Very recently, the banking industry was forced by the PSD2 regulation (a.k.a. Open Banking) to open doors to third party apps and services and create and easy and instant access their customers’ data (upon customer request). There is not yet such (PSD2) regulation in insurance, but it might be a huge business opportunity for platforms to be the next insurance distribution channel. That’s why API initiatives are starting in the insurance industry: the Open Insurance Initiative is working on spreading API understanding among incumbents.
From the insurers standpoint, beyond working with neo-brokers (e.g. Lovys in France, Brolly in the UK, GetSafe in Germany, etc) we believe that insurers should start leveraging APIs if they want their products to be available on platforms.
In Europe, Qover (Belgium) or Kasko (UK) are working hard on creating the API technology layer either to enable any platform to distribute insurance, or the other way around to help insurers plug into digital platforms.
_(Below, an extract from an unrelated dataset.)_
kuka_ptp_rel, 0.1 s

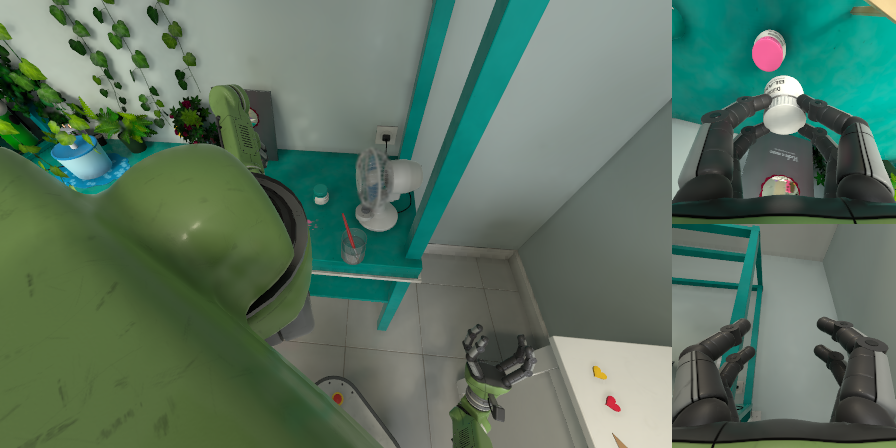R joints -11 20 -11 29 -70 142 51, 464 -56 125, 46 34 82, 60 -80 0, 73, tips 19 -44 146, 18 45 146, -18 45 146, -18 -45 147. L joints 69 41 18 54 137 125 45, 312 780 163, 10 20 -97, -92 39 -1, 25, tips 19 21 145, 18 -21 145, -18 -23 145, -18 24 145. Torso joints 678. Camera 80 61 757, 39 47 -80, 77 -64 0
But there are also startups in niche sides of the sector, like UK startup Hokodo, which created a family of APIs to sell shipping and payment insurance on B2B trade platforms.
In case of all of these startups, the technological change is also followed by cultural shift. The old-world partnership managers are replaced by API designers, business model changes from B2B/ B2C into business-to-developer (B2D) and Developer Experience may be more important than financial terms of the partnership.
Long story short, there is a huge opportunity for the distribution part of the insurance value chain to be dramatically revamped in the coming years. Not necessarily by neo-insurers offering new user experience or better calibrated SEM, but mainly through vertical platforms gathering masses of users already. Developing APIs will be the way for insurers to stay in the game by enabling quicker product design and easier integration.